この鐘の音が聞こえてくるということは、時刻はもう既に午後三時を過ぎたあたりだろうか?
今日は久しぶりに身体をたくさん動かしたこともあって、すごくお腹が空いた。お昼も大分過ぎちゃってることだし……フィアだって顔には出していないけど、きっとお腹をペコペコにさせているはずだ。
お父さんもそろそろ家に戻ってるだろうし、ぼくたちも早いところ家に帰ろう。
「ふぅ……やっと着いたわね……」
街の中央広場に入るなり一度足を止め、メリーヌさんはその場で小さく息をつく。
突然襲いかかってきたループスの群を追い払った後、ぼくたちは何事もなく星見の丘から下りてくることができた。この辺りをうろついている魔物は今のところ、ループスといったように比較的弱い個体が多いみたいだ。

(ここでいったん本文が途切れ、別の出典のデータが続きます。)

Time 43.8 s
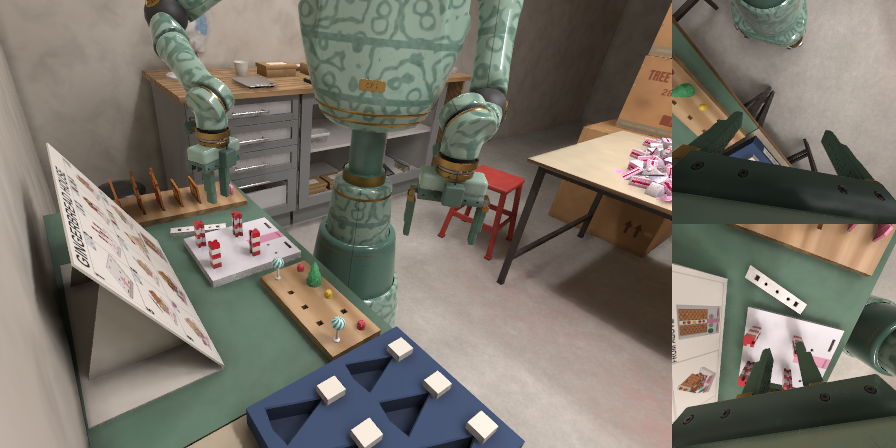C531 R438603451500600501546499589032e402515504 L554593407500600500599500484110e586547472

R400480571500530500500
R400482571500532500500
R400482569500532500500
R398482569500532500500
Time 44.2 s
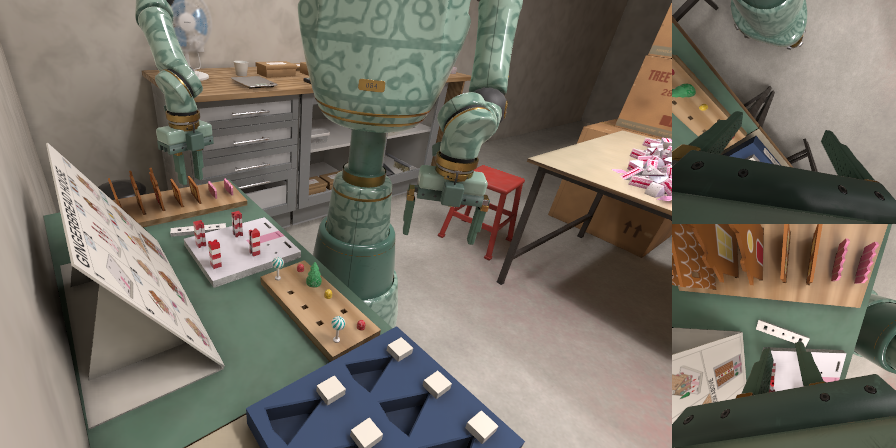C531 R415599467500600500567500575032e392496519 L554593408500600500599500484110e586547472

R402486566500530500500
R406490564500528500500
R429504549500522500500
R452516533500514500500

しかし、現状確認されていない危険な魔物も存在する恐れがある。特にここ最近は、魔物の狂暴化がより顕著だ。街の外に出かけるなら、用心するに越したことはない。
見た限り、メリーヌさんもアルフォードさんも表情に大分疲れが見受けられる。普段はきっと、屋敷内に箱詰めなのだろう。その上、魔物の群に襲われたともなれば、ここまで二人が疲れてしまうのも無理はない。
でも再び街に戻って来ることができて、ついさっきまで二人の身体にまとわり付いていた緊張感といったものがいくらか和らいでいるように感じられた。

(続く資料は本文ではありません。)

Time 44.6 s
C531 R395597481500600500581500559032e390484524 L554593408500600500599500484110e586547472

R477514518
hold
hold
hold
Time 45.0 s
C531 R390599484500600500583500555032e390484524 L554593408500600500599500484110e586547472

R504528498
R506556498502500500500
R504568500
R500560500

「ふぅ……さて、あたしたちはこの辺りで失礼するわね。もしも何か困ったことがあれば、いつでも言ってちょうだい。できる限り、力になるわ」
「はい、その時は頼りにさせていただきます」
メリーヌさんから別れの挨拶を受けて、ぼくは微笑みながら軽く会釈をする。どんな時でも、挨拶は大切だ。
まあ個人的にはあまり人様のご厄介になることは避けたかったけど、メリーヌさんにだって貴族なりのプライドがあるはず。ここは素直に、メリーヌさんのご厚意を受け留めておくことにしよう。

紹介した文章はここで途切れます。